In those two areas, the nuances of individual segments indicate critical insight that triggers the development of new products and services that meet needs and desires previously unrealised and helps develop language that appeals to target audiences in a more intimate, emotional and stimulating way. The complication for retail begins once the product and the communication have been developed.

After all, once the product goes on sale, economics dictates that we try to optimise the gross sales and profit. Retail channels cannot deal in segmentation in the field. You can recruit staff to a profile but at the end of the day, customer segments don’t walk through the door, humans do. And they come in all shapes and sizes, in all sorts of moods and all sorts of physiological complications.

I have seen many retail businesses tie themselves up in knots trying to train their staff about a ‘customer profile’ that doesn’t actually exist and really just annoys real customers. While ecommerce can use an infinite set of algorithms to deal with the issue and virtually recreate millions of options on a page view, bricks-and-mortar retailers dealing face-to-face with a sea of human beings do not have that option.
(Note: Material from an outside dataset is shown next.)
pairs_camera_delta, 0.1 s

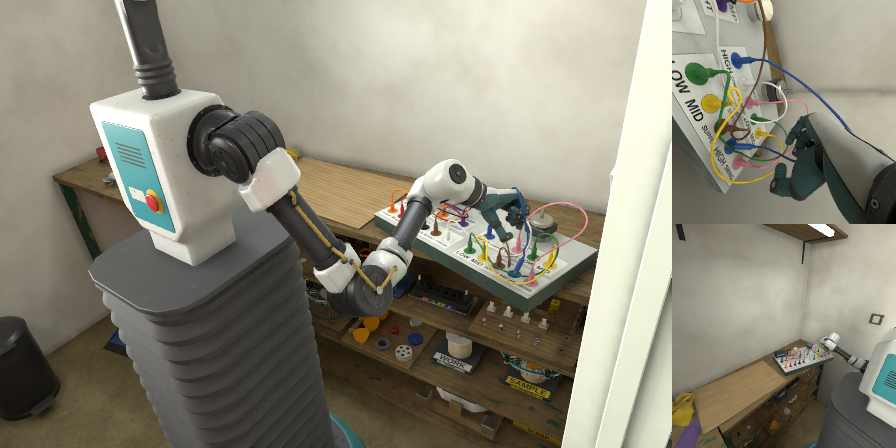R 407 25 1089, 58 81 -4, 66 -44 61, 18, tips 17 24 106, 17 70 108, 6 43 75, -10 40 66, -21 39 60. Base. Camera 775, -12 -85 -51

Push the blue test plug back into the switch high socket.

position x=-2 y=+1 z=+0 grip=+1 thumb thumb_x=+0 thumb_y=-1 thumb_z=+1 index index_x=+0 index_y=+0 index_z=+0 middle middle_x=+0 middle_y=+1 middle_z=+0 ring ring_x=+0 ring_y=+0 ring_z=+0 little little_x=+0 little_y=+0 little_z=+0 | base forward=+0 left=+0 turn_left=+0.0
Segmentation works very effectively when in the tight confines of product development and communication. But after that, retail needs to do what retail does best – sell the product to the people who walk through the door. Every day. No matter the conditions or circumstances. In the most productive way possible. That requires human connection and thinking on your feet and that is a million miles away from the sterile, controlled environment of theory. I know. I learned the hard way.